If the Dutch Keukenhof is the most photographed place on the planet, Insel Mainau is the German equivalent.
Maybe what’s left of the Berlin Wall or Neuschwanstein Castle narrowly pip it as subjects for German holiday snaps, though even that is doubtful.
Since 1853 the island in Lake Constance, a few kilometres north of Konstanz has been owned by five generations of the Bernadotte family, descendants of plant lover Grand Duke Friedrich I von Baden. The descendants inherited his green thumbs. In 1932 Friedrich’s grandson Count Lennart Bernadotte opened Mainau to the public and turned the island into one of the best-known tourist attractions in Germany.
It goes to show that Grand Dukes can be good for something if they possess the necessary noblesse oblige or need to raise a few euros to maintain the stately home. Insel Mainau now operates as a private foundation, without government funding, employing 38 gardeners and countless ancillary staff.
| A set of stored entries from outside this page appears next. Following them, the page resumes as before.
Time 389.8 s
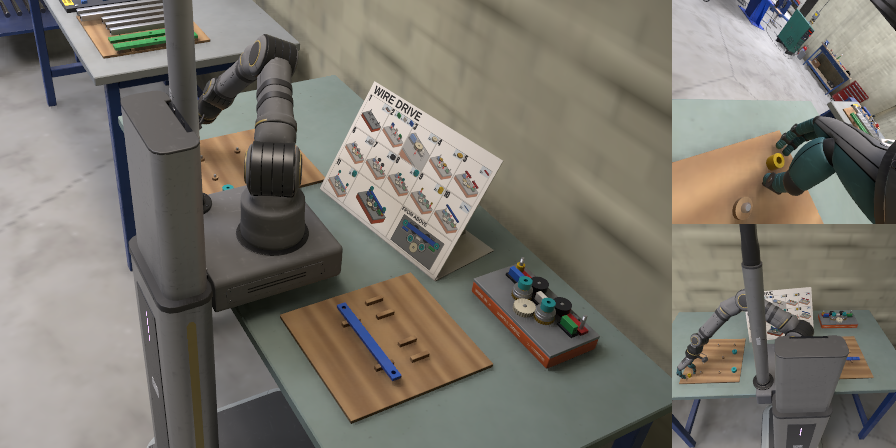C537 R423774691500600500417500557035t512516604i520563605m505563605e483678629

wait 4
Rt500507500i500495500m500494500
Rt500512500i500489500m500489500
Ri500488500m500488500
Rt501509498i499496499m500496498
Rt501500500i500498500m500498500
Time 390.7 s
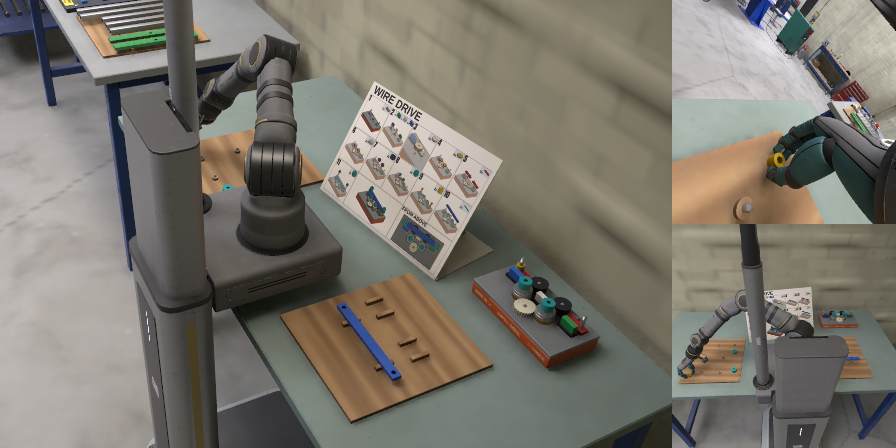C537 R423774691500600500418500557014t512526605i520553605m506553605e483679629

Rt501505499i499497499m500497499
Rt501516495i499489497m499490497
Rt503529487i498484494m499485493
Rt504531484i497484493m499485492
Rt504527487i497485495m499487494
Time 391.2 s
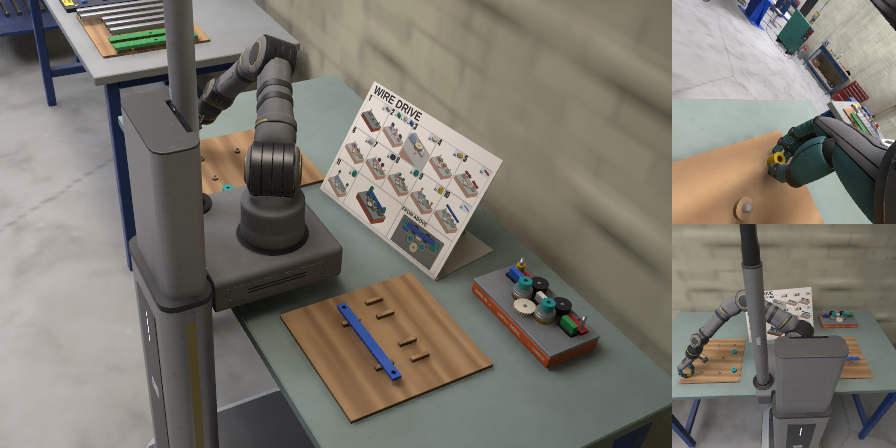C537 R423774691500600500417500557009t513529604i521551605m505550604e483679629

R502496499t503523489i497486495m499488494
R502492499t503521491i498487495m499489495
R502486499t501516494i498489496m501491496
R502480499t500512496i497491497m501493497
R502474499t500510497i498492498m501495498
Despite the buses and cars packing the parking area outside the gates, the gardens are big enough to accommodate the crowds, without feeling cramped. The tulips (over a million bulbs) were almost finished when we visited in late spring, but there were plenty of other things to fill the camera’s memory card.
Practical information: Insel Mainau is open all year round. Entry EUR8 (winter) EUR17.50 (summer). For information on programs and activities, see www.mainau.de.
Staying there: Hotel Viva Paradise Island in nearby Litzelstetten has rooms from EUR90 – and an entertaining Hawaaian design theme.